How does the experience of a French national of European descent in lower classes differ from a French national of colonial France descent in lower classes?

A French national of colonial descent might have to cope with racial discrimination in their access to employment and housing. Especially if it he is a man and has a Maghrebi phenotype, he might also face everyday racially profiled police control. In his or her general experience with administration, he or she might feel he or she has not exactly the same rights as other Nationals. They might also face suspicion about their being French.

Considering the dominant narratives of the ‘real’ French national identity, what are the existing mechanisms for the second generation Muslim migrants to integrate into the French national identity?

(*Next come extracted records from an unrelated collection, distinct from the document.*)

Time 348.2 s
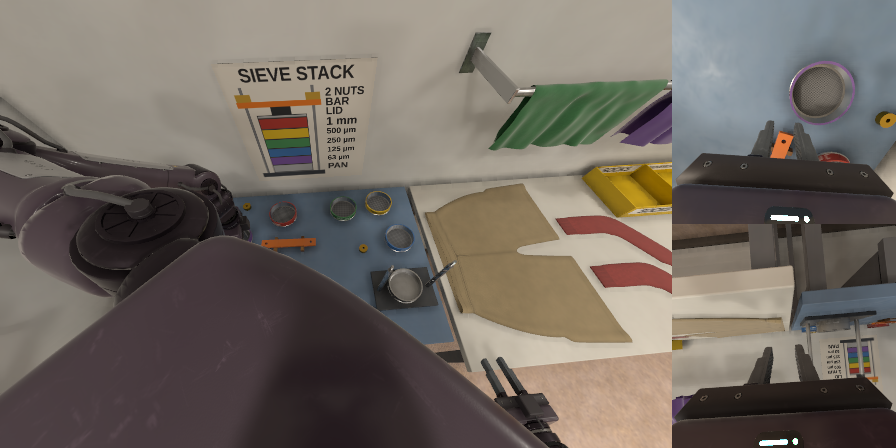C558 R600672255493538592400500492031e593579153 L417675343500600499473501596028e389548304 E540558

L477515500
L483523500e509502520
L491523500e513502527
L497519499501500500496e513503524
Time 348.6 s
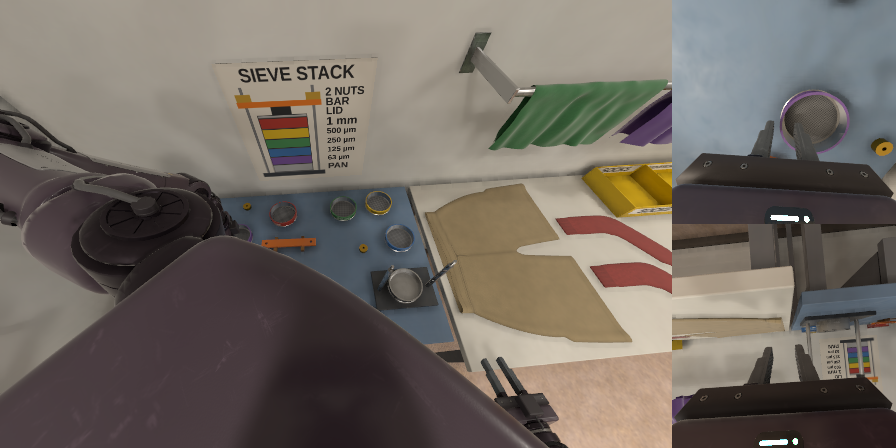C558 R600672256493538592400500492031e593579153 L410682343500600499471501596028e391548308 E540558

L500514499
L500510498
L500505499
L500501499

We are no longer at the level of the second generation! Many persons perceived as such have in fact French parents, grandparents and even great-grandparents. They have long been integrated into France even in the ways they contest the predominant and rather exclusive way to define Frenchness. That is, to criticize everyday discrimination and stigmatization, they use a repertoire of actions and arguments which is one of young people raised in France . In other words, they are deeply a product of French society. Therefore it has no sense to reflect on the situation in terms of integration.
Integration is not even an issue! Bringing it up is in fact only a way not to recognize that the French state and most of French politicians have to put their actions into question. In other words, focusing on the supposed, “lack of integration” of these groups is a means for most French politicians not to address the way in which Arabs and Black people are discriminated and stigmatised. It is a way to make the stigmatized bear the burden of what is in fact the failure of the Republican model.

Can we read Isis acts in Paris retroactively or in light of Paris riots in past years?

It is hard to say because the actors do not make a relation between both events. Nevertheless, it is striking to note two things. First, in terms of generation, the participants to the attacks are more or less five years younger than those who took part to the riots of 2005. Secondly, when I carried out fieldwork with the rioters in the aftermath of the events of 2005, I noted that they had political claims that were pretty classical. They highlighted the everyday racial discrimination they were coping with, asked for more justice, more means for working-class neighbourhoods, more respect and contested, not the presence of the police, but rather the way in which it exceeds its right to use legitimate violence. However these claims were not heard. Politicians (almost all of them, from the right to left – at least to the Socialist party) and the dominant media answered with contempt to the movement and conceived it as infra-politics.

Shall we now consider that their younger brothers have decided to leave political solutions and the temporal realm for Eternity and the so-called principle of Allah? Maybe, but the idea should be more grounded.